MiSSNet: Memory-Inspired Semantic Segmentation Augmentation Network for Class-Incremental Learning in Remote Sensing Images
Jiajun Xie, Bin Pan, Xia Xu, Zhenwei Shi
Abstract
With remote sensing images constantly being collected rapidly, class-incremental semantic segmentation task has attracted increasing attention. However, the semantic distribution shift problem of the background class in remote sensing images, which is a case of catastrophic forgetting, continues to limit available class-incremental semantic segmentation algorithms. To address this challenge, we present a new Memory-inspired Semantic Segmentation augmentation network (MiSSNet) for class-incremental learning in remote sensing images. The MiSSNet mainly includes two modules: Local Semantic Distillation (LSD) module and Class-Specific Regularization (CSR) module. LSD is a distillation structure that employs the local semantic features in retained memory to maintain correlation between pixels throughout the training process of incremental learning. It constructs a series of pixel-level correlation matrices and implicitly adjusts the semantic distribution shift problem of the background class.

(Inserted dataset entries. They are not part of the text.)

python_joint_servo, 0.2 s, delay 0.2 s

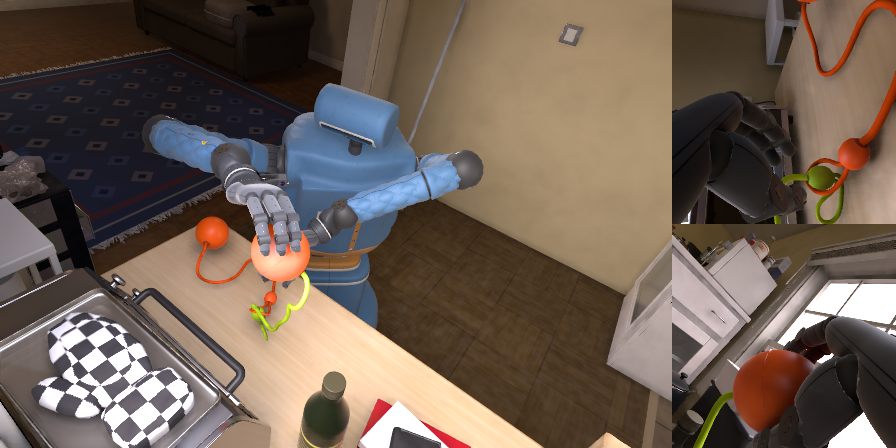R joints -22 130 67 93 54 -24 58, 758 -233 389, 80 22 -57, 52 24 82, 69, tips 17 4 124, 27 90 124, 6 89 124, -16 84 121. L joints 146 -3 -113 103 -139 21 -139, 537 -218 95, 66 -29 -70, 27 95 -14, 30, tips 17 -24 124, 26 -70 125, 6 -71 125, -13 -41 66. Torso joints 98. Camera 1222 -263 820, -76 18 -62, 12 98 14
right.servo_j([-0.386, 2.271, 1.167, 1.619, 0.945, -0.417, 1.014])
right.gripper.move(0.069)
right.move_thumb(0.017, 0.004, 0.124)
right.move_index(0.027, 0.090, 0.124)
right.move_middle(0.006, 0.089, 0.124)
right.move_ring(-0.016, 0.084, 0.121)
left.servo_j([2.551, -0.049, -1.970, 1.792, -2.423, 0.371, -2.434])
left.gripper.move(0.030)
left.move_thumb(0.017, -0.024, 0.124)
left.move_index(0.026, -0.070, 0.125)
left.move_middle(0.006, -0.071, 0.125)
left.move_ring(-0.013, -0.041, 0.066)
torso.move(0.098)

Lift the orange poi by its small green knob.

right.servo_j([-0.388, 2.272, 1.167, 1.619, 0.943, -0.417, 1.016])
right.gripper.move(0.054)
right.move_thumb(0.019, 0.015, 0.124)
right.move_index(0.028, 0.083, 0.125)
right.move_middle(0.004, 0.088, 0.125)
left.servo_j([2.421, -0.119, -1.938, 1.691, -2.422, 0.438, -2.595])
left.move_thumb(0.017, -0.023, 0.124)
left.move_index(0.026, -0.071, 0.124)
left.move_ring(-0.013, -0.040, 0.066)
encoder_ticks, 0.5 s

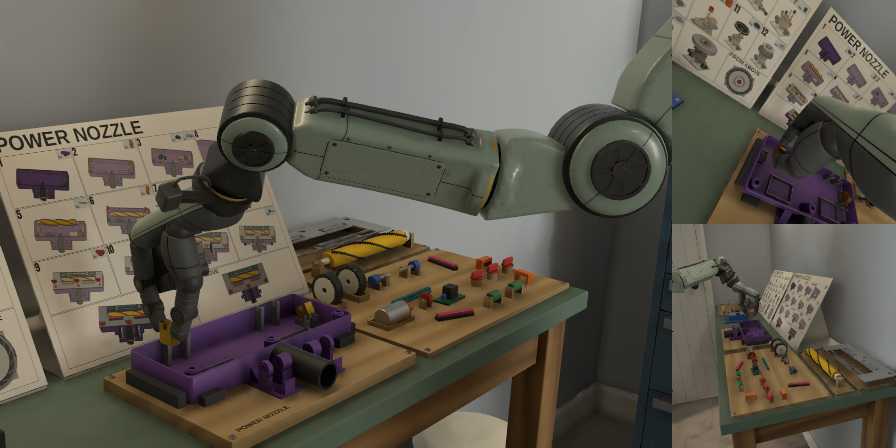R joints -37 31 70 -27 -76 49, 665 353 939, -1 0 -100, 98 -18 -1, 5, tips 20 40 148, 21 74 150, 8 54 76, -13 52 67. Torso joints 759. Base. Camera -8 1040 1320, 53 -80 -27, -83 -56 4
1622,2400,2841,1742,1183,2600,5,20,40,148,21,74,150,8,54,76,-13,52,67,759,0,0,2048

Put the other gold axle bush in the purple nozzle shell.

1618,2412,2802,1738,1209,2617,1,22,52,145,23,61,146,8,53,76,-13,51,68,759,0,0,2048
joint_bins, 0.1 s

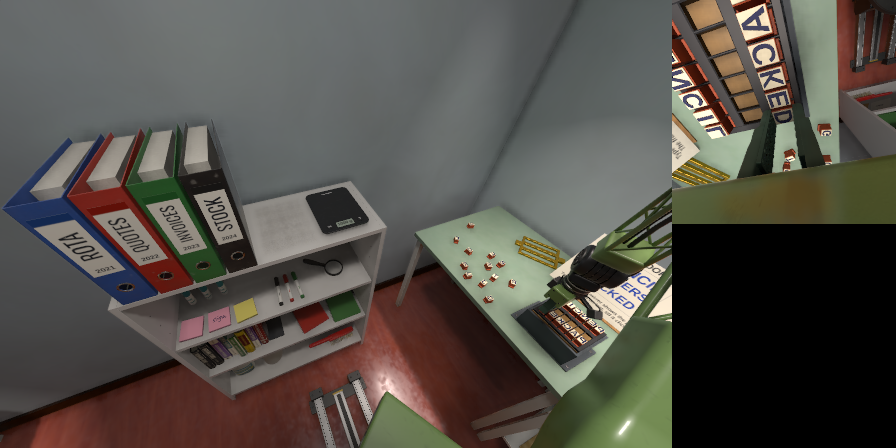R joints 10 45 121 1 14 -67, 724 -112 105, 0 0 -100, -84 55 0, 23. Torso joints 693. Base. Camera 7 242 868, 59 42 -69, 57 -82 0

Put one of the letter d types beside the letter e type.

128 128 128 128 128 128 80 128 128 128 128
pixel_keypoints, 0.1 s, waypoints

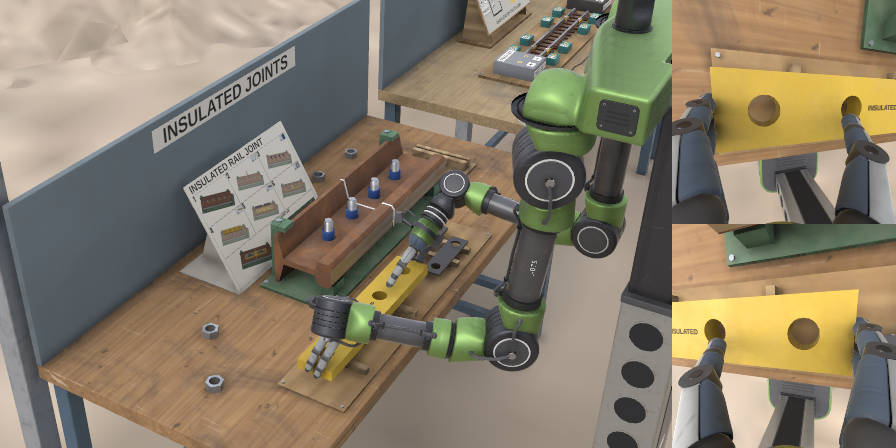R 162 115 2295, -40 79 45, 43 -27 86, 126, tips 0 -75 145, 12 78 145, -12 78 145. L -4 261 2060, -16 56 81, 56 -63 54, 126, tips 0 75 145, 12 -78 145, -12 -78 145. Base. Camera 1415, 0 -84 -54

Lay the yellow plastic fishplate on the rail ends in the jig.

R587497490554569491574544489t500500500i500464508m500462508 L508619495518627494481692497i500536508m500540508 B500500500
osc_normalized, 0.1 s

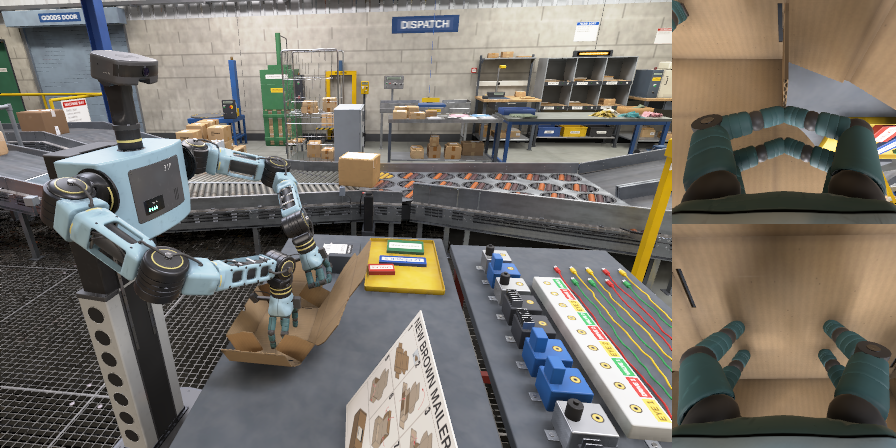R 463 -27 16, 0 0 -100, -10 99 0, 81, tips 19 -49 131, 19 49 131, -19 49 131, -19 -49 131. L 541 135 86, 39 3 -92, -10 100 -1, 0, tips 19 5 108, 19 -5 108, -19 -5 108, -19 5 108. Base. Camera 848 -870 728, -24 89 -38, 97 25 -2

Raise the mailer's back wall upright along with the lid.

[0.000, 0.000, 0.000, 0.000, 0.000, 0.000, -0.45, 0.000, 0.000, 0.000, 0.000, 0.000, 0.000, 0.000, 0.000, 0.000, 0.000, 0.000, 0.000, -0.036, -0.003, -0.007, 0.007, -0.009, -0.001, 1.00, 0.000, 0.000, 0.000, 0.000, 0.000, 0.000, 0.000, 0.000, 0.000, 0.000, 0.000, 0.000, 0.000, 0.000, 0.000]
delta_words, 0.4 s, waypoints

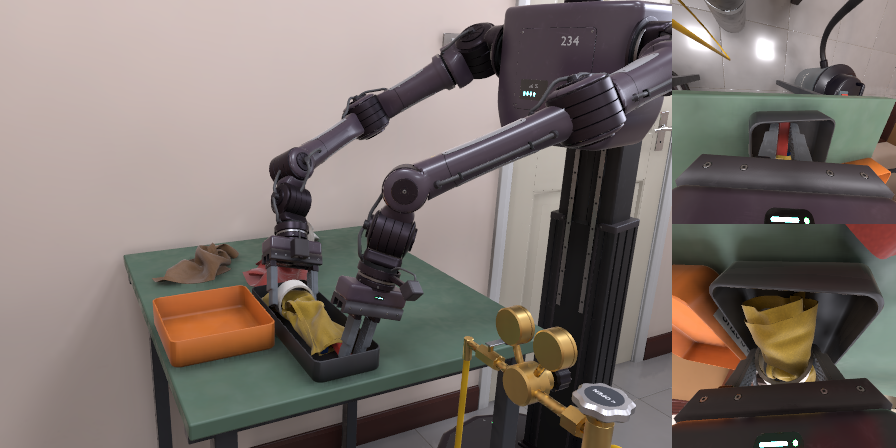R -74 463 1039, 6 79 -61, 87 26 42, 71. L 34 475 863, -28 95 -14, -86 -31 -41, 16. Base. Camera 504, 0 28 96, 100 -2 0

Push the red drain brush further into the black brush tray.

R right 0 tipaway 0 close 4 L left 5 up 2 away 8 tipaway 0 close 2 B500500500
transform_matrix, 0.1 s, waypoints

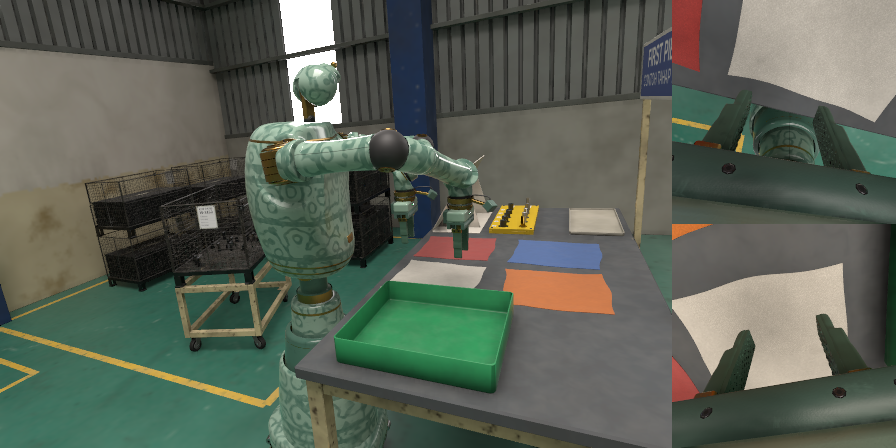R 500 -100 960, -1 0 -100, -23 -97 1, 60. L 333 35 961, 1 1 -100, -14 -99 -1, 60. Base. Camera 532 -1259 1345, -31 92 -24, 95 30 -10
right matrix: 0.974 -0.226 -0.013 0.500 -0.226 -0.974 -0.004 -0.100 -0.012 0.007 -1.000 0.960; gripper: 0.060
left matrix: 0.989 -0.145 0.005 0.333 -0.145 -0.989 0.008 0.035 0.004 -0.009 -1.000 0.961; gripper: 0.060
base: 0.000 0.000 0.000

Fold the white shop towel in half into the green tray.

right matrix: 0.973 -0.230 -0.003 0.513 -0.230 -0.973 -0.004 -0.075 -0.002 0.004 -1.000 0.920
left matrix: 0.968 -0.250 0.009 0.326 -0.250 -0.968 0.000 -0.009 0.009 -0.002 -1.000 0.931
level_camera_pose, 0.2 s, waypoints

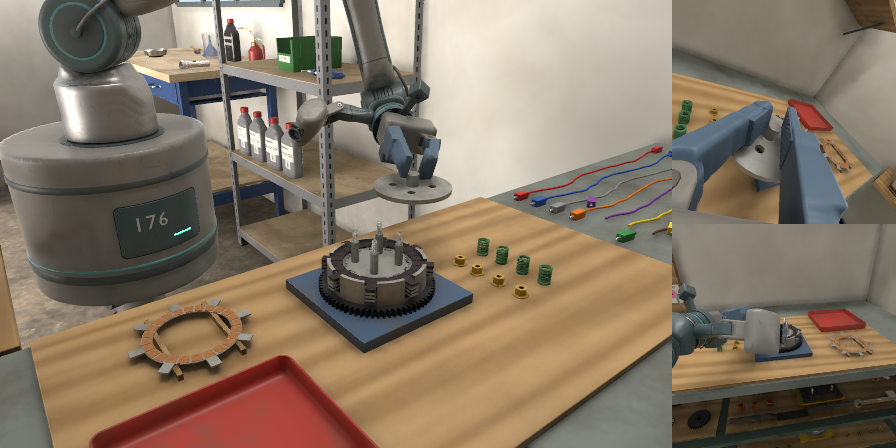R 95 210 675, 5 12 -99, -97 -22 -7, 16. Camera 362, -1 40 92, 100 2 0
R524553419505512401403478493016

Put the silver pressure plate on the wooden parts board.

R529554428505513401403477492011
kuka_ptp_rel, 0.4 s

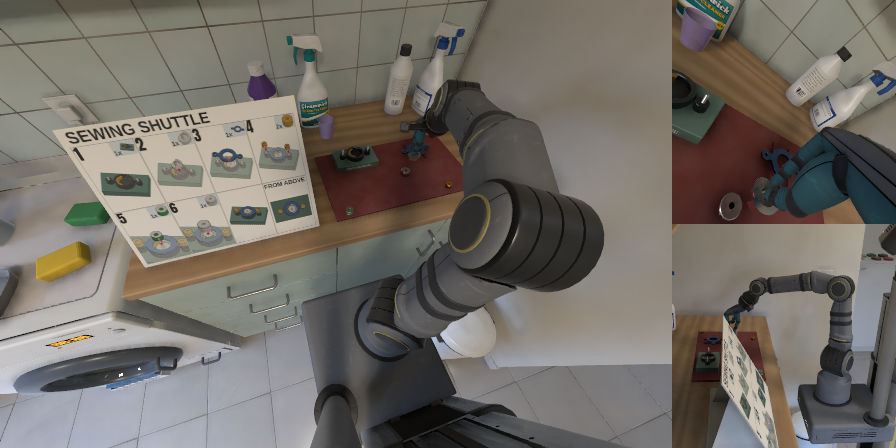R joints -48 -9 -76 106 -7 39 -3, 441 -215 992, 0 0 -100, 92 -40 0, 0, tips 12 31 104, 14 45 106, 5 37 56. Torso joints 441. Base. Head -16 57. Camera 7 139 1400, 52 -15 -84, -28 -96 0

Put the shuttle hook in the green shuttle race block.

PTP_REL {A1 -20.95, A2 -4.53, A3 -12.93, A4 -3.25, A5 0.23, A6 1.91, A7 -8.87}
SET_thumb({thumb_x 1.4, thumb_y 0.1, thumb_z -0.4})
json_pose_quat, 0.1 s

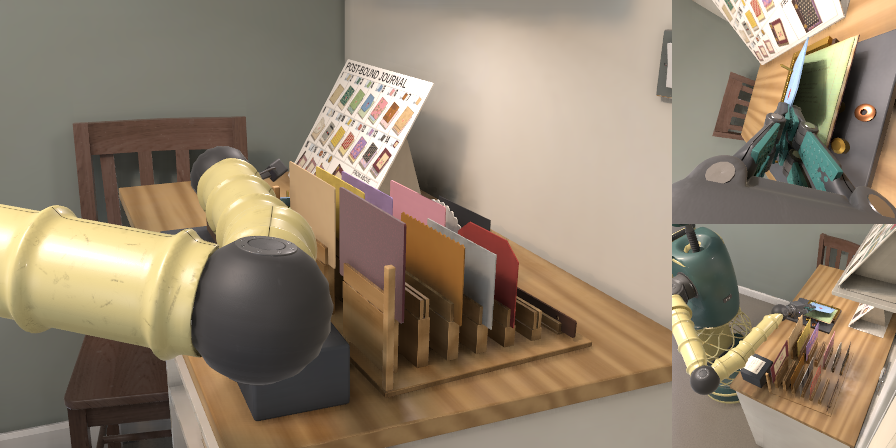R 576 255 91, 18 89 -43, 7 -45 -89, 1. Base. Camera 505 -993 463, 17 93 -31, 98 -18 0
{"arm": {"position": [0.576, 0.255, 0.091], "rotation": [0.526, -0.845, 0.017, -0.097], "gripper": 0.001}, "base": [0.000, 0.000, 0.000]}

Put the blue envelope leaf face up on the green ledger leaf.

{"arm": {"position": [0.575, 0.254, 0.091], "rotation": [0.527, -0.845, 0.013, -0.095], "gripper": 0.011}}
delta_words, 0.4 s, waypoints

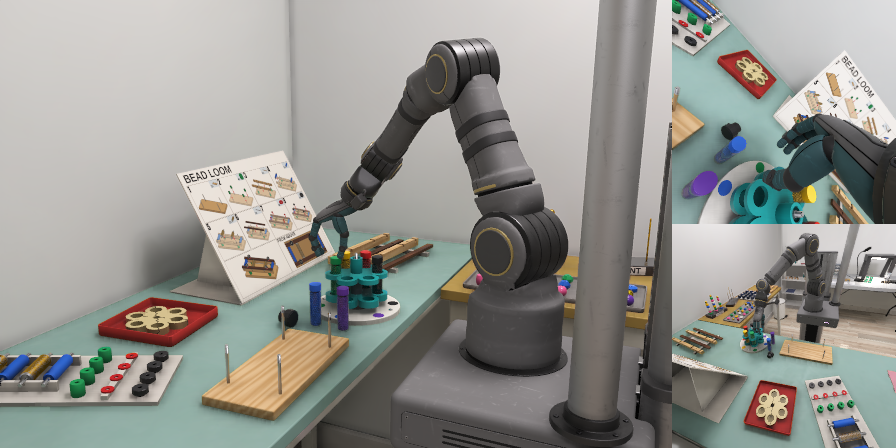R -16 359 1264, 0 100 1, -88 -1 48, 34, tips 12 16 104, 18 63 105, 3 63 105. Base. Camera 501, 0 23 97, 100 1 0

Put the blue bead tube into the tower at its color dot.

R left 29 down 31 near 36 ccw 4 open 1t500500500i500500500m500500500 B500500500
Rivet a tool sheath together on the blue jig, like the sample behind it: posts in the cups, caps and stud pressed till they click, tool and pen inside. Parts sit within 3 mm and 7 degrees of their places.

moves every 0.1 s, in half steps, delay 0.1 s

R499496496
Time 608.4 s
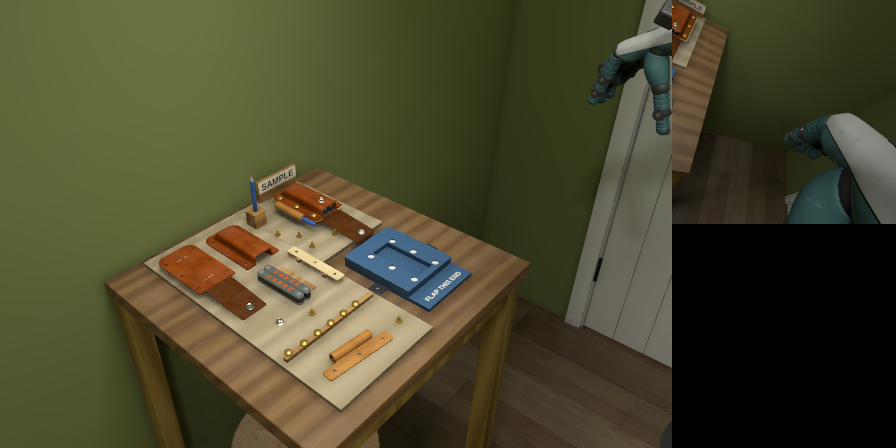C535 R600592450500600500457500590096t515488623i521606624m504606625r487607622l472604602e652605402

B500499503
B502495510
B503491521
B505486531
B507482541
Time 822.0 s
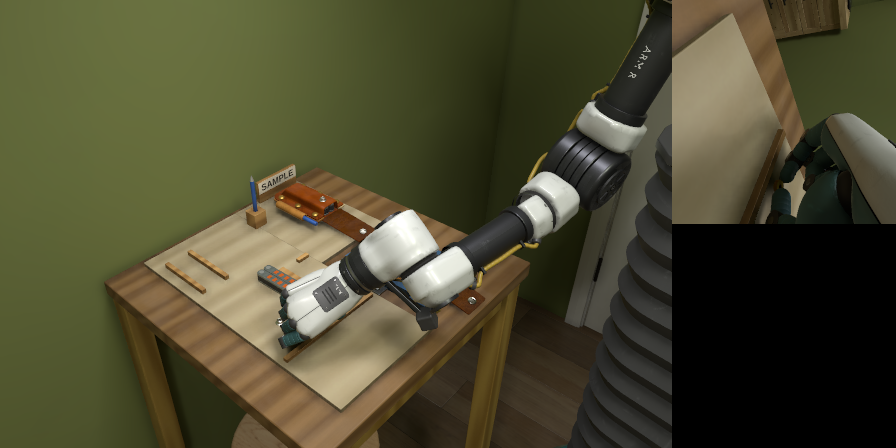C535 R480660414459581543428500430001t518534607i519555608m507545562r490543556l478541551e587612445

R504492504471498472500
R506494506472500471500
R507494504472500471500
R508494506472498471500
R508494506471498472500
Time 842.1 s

CSR is a class-wise regularization term that utilizes the class-specific portion of the preserved memory to help the model keep repeating the learning of the old categories. It alleviates the background classes shift problem by generating countless pixel level instances of old classes. LSD and CSR work together to tackle the semantic distribution shift problem of background class from semantic information and class information aspects, respectively. Specially, MiSSNet only needs additional single inference process for memory extraction and storage, and the whole algorithm does not add any new training parameters. Experimental results on three semantic segmentation datasets indicate the advantage of the proposed method.